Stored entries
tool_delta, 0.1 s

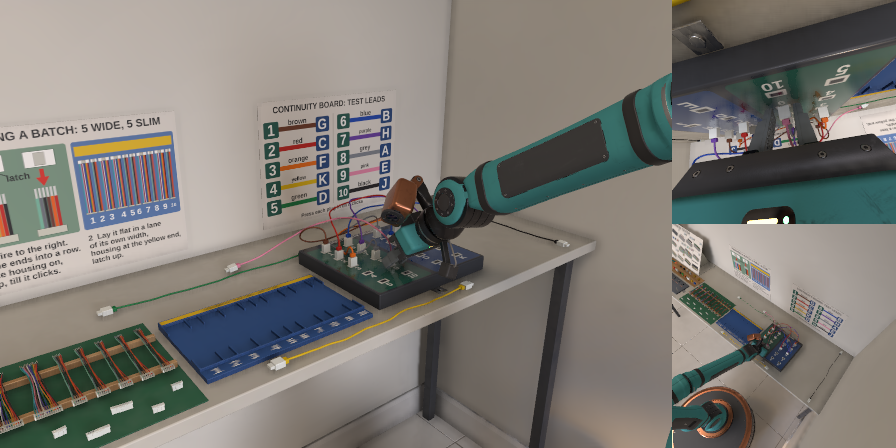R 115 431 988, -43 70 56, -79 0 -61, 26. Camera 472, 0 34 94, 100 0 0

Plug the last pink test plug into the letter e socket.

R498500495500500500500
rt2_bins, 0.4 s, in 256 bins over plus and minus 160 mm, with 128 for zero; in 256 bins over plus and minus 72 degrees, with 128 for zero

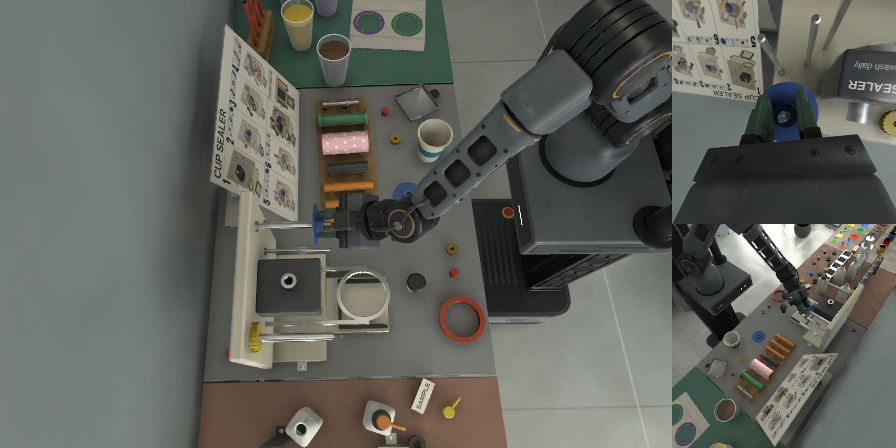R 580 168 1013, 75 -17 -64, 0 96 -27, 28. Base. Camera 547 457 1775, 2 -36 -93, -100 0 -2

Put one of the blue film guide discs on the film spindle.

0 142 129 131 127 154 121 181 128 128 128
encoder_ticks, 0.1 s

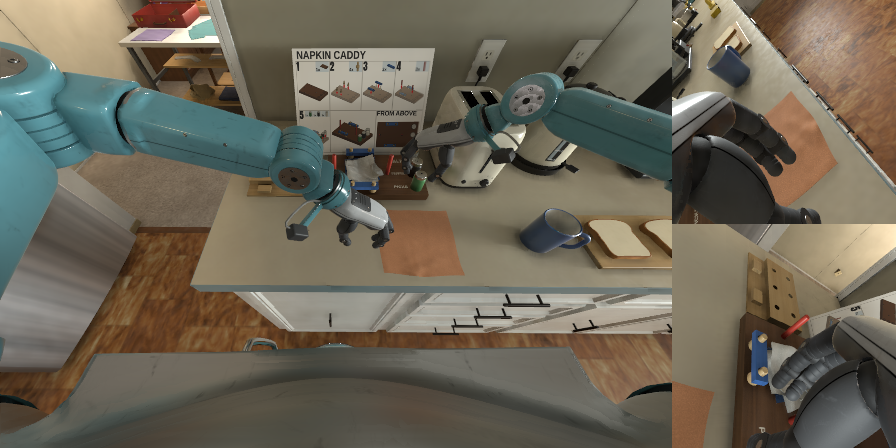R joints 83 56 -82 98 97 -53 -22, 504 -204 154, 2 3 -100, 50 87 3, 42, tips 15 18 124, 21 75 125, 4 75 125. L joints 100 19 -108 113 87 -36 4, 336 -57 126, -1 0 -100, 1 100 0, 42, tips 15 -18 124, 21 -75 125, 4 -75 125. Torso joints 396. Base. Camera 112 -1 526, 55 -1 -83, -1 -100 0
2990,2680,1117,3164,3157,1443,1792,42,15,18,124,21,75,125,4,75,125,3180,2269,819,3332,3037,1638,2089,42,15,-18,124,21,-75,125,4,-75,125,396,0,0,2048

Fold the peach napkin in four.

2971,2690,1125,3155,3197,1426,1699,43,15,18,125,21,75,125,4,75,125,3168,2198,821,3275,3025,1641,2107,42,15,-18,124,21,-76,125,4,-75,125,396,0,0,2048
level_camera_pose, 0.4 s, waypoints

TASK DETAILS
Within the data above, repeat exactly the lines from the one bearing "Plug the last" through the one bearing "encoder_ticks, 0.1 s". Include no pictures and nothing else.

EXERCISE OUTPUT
Plug the last pink test plug into the letter e socket.

R498500495500500500500
rt2_bins, 0.4 s, in 256 bins over plus and minus 160 mm, with 128 for zero; in 256 bins over plus and minus 72 degrees, with 128 for zero

R 580 168 1013, 75 -17 -64, 0 96 -27, 28. Base. Camera 547 457 1775, 2 -36 -93, -100 0 -2

Put one of the blue film guide discs on the film spindle.

0 142 129 131 127 154 121 181 128 128 128
encoder_ticks, 0.1 s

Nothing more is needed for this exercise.